The same is true of the two middle-aged sisters, whose demons surface in the wake of their father’s death.

Annabel returns from Austrailia to find her inheritance threatened by murderous accusations and blackmail against her sister Miriam, who had been acting as their father’s carer. In a bid to escape these threats, Miriam drugs her accuser, Alice (Mossie Smith), and disposes of her down the estate’s well. The ensuing clear-up operation, however, beats the dust from history and unsettles their respective ghosts.

Hitchcock once differentiated between surprise, when dinner is interrupted by a bomb, and suspense, when dinner is preceded by the setting of a bomb’s timer. Convention turns Snake in the Grass into the latter, but it is masterfully conducted by both Ayckbourn and director Lucy Bailey. While we’re braced against a watery return, Miriam and Annabel reveal abuses suffered at the hands of fathers and partners, such that they become all the more harrowing.

Bottled secrets and untended traumas have the unhealthiest of effects. Like the tennis court, the painted lines of which call to mind a pagan ritual circle, regular attention makes the better solution. Instead, we get a full on confessional, excruciating but ultimately cathartic.

Though there are some over-deliberate moments, Bailey’s production excels with clear-headed handling of its unearthed psychological disorder. Susan Wooldridge finds a crumbling solidity in Annabel, a woman too stubborn and self-absorbed to admit defeat, while Sarah Woodward manages the opposite as the freshly resolute Miriam, more used to total appeasement.

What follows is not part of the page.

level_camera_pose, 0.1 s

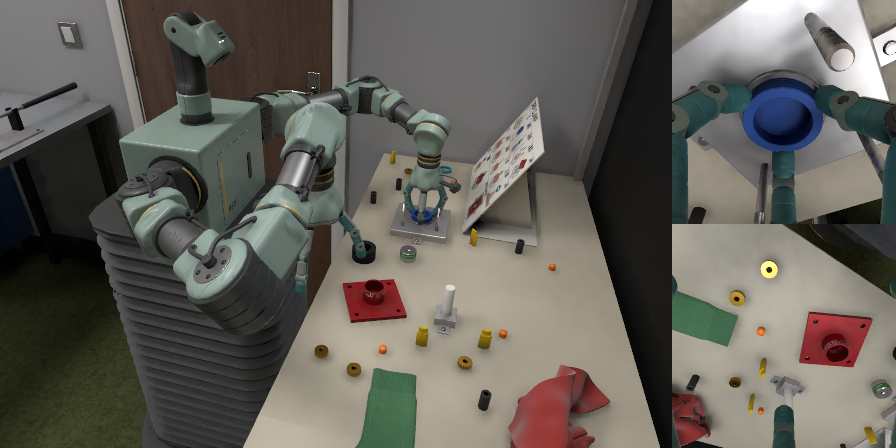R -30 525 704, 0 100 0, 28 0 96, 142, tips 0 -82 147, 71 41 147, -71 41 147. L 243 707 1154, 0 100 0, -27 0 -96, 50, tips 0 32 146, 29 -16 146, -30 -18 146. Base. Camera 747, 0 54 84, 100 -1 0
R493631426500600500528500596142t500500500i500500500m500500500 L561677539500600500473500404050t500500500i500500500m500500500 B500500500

Woodward is, in fact, superb. Not only does she find a manageable mania in Miriam, she allows it to develop into Ayckbourn’s trademark comedy of class, frantically tidying evidence and brandishing spiked wine with an awkward impression of a born hostess. More often though, class goes unexplored in Bailey’s production, who glosses over the exploitation of the working class Alice, even as she’s doing the exploiting herself.

In truth, Ayckbourn serves up one spin too many with a final unnecessary twist aiming for surprise, but only deflating. It’s like watching a body in the throes of death, awaiting a final spasm with diminishing returns. Until that point, however, Snake in the Grass coils itself increasingly tightly. Only its not the tension that chokes, but the tears.